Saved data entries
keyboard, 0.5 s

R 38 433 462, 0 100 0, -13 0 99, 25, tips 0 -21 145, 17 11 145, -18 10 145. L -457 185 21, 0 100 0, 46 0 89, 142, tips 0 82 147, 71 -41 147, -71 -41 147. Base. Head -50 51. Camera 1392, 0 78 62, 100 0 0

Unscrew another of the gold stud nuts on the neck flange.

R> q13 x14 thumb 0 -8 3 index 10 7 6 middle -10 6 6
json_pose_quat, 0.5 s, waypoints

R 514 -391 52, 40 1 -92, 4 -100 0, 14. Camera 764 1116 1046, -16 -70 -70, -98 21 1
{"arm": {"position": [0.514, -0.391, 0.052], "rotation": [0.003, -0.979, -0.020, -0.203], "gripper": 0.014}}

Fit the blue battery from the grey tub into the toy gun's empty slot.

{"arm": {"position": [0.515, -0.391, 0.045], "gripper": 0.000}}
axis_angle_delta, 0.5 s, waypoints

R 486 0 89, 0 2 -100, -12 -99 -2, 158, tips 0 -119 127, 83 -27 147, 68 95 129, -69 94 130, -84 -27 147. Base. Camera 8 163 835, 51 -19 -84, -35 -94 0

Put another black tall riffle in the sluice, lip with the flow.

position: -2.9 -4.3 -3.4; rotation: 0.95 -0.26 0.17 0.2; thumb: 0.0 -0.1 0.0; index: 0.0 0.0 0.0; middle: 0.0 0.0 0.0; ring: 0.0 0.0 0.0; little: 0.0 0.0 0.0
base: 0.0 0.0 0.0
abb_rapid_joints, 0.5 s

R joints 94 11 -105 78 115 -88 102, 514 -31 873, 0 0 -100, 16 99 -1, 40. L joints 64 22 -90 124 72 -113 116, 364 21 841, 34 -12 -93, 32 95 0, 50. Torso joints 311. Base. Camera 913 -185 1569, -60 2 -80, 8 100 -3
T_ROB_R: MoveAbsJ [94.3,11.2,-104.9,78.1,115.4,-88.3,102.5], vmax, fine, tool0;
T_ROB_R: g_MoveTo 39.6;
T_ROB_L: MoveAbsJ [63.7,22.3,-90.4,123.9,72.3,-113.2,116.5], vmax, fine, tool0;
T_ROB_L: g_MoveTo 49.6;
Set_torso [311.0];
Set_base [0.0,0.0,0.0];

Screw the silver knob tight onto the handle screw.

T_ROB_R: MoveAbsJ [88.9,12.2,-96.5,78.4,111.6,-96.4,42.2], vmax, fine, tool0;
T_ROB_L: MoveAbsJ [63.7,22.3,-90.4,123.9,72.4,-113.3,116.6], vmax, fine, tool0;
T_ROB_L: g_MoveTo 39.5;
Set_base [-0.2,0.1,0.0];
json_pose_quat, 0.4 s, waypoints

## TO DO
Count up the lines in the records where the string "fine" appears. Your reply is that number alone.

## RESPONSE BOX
4